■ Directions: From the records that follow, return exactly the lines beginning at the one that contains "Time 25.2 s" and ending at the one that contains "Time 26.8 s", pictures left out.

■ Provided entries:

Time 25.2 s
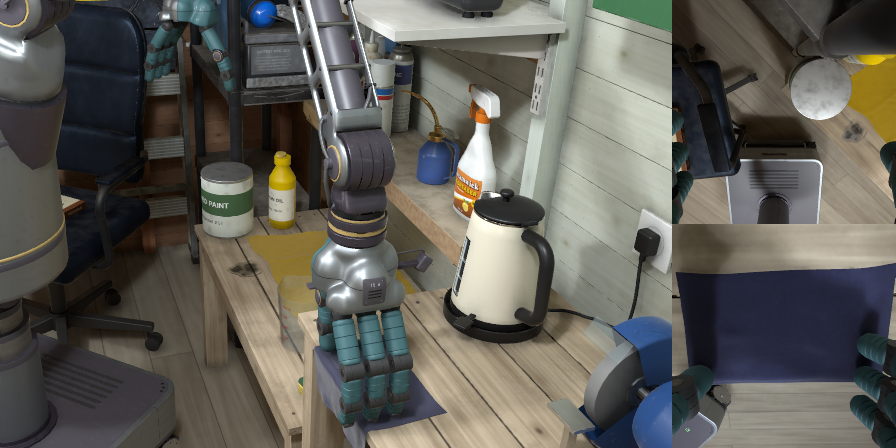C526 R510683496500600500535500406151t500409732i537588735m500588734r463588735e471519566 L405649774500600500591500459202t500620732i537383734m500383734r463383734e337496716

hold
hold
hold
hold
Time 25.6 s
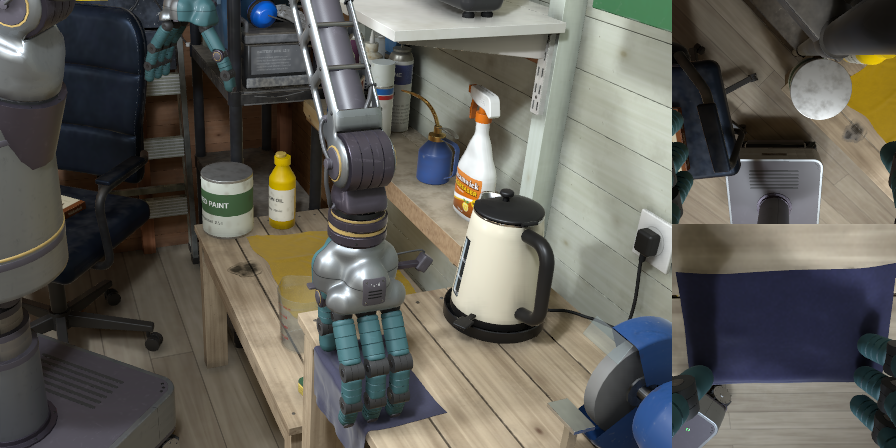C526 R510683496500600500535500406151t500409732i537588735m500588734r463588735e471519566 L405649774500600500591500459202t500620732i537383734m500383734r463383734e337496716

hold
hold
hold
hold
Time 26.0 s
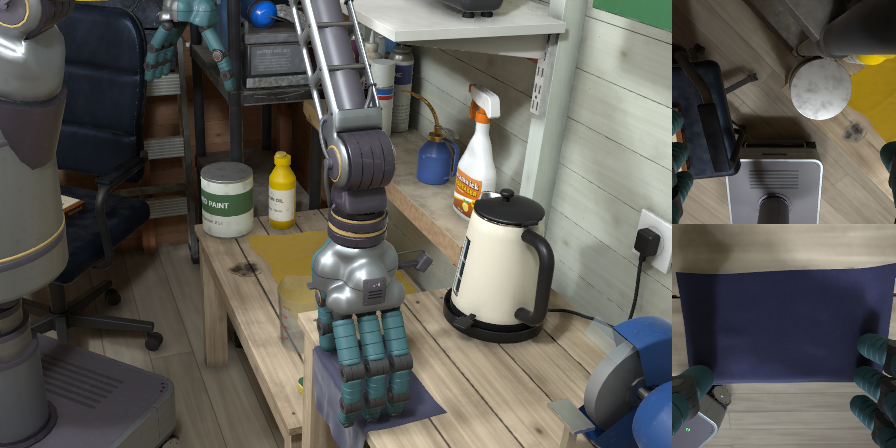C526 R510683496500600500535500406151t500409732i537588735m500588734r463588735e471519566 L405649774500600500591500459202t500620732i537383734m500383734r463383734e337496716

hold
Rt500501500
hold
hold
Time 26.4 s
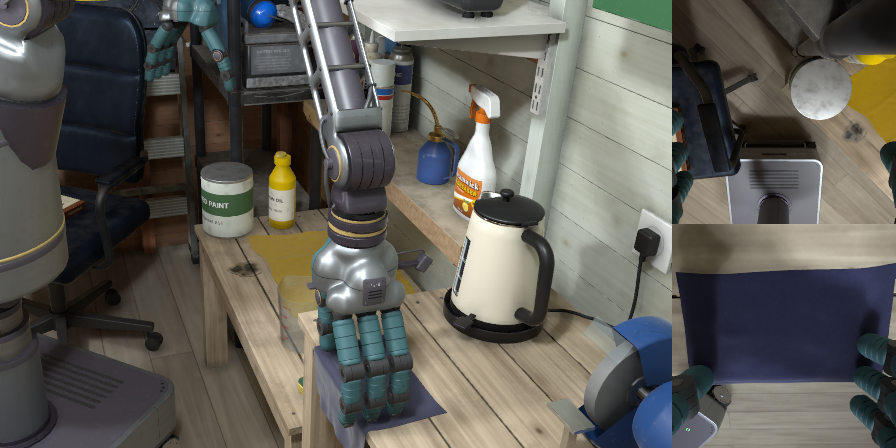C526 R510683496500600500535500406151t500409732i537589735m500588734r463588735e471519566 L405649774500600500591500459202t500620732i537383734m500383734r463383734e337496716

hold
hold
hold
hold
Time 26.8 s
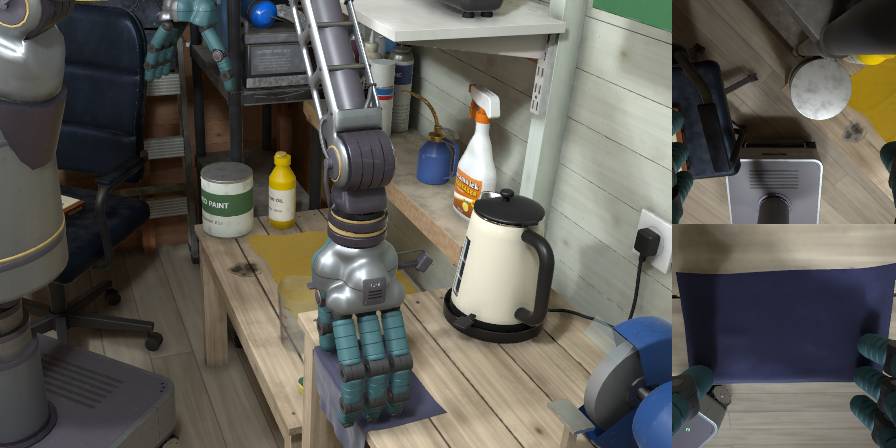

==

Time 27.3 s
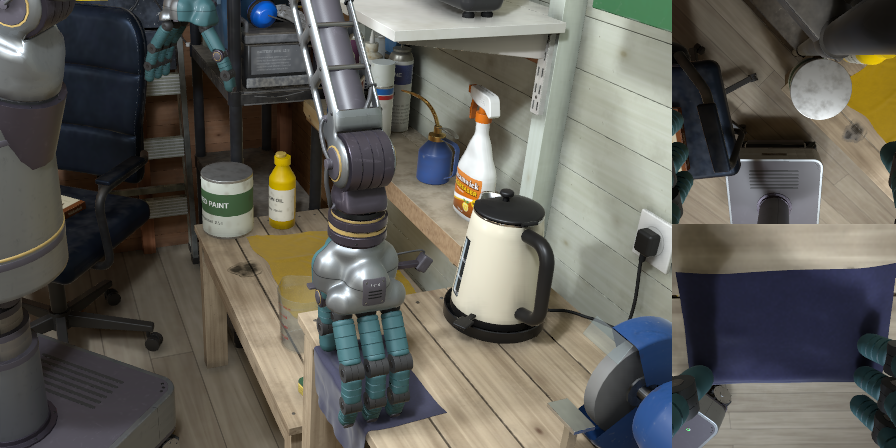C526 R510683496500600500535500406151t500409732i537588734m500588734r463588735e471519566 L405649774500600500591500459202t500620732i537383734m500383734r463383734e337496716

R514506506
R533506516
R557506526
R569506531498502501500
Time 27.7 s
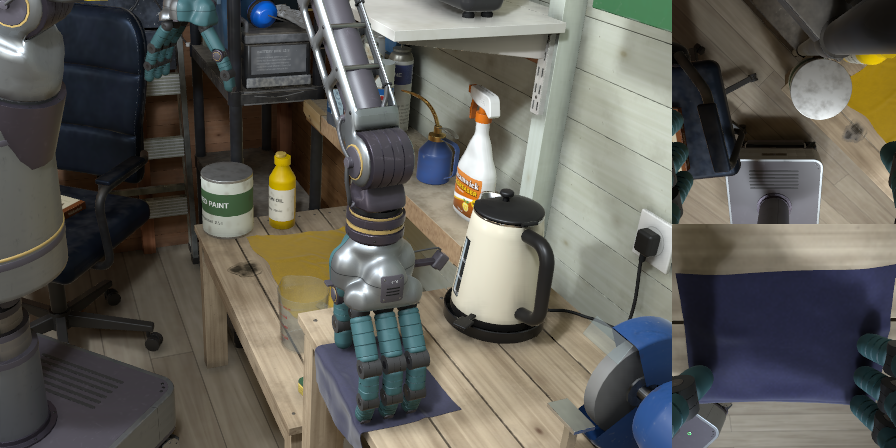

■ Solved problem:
Time 25.2 s
C526 R510683496500600500535500406151t500409732i537588735m500588734r463588735e471519566 L405649774500600500591500459202t500620732i537383734m500383734r463383734e337496716

hold
hold
hold
hold
Time 25.6 s
C526 R510683496500600500535500406151t500409732i537588735m500588734r463588735e471519566 L405649774500600500591500459202t500620732i537383734m500383734r463383734e337496716

hold
hold
hold
hold
Time 26.0 s
C526 R510683496500600500535500406151t500409732i537588735m500588734r463588735e471519566 L405649774500600500591500459202t500620732i537383734m500383734r463383734e337496716

hold
Rt500501500
hold
hold
Time 26.4 s
C526 R510683496500600500535500406151t500409732i537589735m500588734r463588735e471519566 L405649774500600500591500459202t500620732i537383734m500383734r463383734e337496716

hold
hold
hold
hold
Time 26.8 s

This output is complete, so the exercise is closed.